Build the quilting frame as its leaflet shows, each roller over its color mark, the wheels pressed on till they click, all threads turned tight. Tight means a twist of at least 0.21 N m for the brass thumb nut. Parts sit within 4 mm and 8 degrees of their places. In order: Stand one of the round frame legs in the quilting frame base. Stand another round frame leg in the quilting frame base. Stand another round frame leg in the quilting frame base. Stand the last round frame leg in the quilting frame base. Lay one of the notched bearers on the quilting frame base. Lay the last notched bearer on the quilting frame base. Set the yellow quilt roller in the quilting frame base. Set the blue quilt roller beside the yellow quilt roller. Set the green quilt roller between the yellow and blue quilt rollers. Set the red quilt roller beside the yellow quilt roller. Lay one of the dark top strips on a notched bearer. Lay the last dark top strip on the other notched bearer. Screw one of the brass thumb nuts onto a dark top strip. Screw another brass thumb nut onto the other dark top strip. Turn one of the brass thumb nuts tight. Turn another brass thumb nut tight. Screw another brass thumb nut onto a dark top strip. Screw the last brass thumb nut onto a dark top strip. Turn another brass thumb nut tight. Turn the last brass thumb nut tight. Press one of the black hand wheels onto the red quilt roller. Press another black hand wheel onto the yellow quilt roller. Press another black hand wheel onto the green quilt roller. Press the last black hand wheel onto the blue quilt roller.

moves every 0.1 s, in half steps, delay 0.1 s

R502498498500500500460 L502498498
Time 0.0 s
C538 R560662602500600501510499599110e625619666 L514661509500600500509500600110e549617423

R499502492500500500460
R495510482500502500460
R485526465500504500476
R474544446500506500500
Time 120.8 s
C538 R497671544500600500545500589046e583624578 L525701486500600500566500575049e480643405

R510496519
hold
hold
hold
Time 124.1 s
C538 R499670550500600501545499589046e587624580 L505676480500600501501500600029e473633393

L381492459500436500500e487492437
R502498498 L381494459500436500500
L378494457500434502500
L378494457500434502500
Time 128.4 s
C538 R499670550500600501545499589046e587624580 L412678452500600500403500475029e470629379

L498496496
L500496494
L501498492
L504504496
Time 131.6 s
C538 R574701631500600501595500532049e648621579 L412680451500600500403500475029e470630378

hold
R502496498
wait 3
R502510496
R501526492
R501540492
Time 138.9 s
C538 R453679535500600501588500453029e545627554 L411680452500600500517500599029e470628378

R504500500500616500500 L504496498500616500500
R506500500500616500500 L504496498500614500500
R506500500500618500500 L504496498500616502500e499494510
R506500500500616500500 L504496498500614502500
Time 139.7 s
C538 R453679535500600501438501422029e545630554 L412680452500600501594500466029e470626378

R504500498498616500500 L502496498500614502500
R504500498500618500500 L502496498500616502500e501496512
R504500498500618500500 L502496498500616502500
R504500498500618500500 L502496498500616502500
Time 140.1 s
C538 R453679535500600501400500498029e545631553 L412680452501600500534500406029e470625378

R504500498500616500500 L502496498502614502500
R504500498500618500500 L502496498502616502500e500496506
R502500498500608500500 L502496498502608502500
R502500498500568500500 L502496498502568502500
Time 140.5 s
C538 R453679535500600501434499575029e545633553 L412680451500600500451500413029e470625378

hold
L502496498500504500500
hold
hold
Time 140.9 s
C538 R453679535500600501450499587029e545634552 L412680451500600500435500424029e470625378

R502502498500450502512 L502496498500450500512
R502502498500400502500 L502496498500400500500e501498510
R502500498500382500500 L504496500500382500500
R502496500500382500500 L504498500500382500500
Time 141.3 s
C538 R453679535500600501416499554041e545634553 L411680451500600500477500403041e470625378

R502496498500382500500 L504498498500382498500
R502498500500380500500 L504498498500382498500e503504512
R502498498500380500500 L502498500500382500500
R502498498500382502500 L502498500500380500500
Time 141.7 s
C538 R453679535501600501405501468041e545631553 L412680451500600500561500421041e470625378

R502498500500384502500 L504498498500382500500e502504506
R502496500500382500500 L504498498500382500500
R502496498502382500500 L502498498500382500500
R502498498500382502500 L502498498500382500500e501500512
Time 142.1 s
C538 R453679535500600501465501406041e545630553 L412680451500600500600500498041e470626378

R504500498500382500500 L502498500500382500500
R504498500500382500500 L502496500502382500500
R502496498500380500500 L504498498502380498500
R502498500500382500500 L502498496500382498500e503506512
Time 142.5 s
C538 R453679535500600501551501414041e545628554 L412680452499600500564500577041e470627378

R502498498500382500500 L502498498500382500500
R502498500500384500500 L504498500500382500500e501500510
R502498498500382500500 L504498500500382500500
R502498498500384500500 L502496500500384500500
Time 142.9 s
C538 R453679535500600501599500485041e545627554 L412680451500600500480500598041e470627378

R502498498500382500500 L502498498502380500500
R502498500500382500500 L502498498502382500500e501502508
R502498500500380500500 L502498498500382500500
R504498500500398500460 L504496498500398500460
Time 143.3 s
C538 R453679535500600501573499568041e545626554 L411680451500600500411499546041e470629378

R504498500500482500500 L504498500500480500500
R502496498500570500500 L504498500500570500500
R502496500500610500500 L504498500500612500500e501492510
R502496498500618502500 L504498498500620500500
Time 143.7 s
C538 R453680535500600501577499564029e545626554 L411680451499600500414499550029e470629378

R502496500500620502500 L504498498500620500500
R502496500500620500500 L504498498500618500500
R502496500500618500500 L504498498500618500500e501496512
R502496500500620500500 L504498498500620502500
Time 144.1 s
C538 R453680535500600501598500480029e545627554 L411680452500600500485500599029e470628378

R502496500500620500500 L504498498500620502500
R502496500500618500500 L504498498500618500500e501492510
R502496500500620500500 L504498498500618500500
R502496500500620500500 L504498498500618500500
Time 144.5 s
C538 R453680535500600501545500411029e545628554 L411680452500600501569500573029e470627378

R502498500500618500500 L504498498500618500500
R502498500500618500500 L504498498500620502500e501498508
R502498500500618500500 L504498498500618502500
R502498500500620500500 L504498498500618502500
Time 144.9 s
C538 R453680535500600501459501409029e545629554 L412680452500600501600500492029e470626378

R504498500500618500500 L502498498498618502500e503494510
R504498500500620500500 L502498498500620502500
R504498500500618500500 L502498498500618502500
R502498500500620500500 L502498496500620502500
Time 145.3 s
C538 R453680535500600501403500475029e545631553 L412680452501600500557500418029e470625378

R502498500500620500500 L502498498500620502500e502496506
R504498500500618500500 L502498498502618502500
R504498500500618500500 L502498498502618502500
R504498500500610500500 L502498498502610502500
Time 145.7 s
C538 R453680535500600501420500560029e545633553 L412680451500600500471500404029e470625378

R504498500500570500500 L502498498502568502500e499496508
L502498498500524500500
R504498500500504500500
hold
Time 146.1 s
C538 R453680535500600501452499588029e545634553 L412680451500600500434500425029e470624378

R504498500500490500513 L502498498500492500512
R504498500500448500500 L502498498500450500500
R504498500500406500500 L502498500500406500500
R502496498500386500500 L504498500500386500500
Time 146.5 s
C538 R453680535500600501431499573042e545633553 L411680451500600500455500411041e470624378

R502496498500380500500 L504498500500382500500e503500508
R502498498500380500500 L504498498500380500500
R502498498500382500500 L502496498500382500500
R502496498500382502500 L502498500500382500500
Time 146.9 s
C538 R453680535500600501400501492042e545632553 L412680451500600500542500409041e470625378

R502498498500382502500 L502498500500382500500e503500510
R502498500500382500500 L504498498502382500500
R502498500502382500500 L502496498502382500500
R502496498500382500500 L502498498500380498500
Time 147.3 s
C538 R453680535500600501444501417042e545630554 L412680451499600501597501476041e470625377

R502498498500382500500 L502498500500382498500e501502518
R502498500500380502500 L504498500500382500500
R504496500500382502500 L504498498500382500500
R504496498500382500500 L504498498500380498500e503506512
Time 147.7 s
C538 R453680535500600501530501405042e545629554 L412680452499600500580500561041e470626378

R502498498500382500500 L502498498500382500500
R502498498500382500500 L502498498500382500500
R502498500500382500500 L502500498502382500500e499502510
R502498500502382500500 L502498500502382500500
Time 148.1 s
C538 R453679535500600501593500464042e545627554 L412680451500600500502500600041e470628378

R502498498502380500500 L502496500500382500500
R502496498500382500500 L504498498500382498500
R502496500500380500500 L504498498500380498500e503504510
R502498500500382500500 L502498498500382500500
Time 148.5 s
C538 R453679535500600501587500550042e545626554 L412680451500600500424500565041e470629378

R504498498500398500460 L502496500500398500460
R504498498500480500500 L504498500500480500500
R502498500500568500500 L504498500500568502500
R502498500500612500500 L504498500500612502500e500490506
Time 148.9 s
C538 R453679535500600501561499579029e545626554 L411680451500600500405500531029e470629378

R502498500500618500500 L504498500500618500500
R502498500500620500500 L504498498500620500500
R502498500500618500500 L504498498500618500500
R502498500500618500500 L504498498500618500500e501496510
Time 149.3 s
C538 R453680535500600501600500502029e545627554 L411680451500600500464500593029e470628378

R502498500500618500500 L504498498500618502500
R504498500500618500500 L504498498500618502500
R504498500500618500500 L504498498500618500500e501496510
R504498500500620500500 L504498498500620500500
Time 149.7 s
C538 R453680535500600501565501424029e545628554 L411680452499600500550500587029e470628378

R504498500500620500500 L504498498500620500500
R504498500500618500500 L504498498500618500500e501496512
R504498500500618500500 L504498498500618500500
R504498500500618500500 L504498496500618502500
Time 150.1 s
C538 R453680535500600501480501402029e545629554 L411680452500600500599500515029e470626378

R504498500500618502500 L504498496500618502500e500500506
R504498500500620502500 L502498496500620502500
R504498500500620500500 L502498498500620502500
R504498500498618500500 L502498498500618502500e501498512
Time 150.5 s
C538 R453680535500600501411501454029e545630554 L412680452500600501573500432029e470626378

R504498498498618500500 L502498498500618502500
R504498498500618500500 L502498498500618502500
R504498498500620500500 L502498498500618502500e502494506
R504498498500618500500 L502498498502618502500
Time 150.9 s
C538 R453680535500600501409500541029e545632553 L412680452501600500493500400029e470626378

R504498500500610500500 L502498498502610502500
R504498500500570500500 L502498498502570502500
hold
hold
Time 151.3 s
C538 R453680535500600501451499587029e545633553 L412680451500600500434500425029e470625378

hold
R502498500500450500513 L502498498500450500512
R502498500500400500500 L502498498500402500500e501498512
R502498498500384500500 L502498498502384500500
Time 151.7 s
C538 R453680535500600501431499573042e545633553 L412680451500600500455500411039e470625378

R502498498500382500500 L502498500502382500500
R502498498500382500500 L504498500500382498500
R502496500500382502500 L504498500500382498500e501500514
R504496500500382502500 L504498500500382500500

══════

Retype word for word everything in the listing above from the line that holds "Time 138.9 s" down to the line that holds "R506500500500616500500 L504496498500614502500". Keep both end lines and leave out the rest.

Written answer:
Time 138.9 s
C538 R453679535500600501588500453029e545627554 L411680452500600500517500599029e470628378

R504500500500616500500 L504496498500616500500
R506500500500616500500 L504496498500614500500
R506500500500618500500 L504496498500616502500e499494510
R506500500500616500500 L504496498500614502500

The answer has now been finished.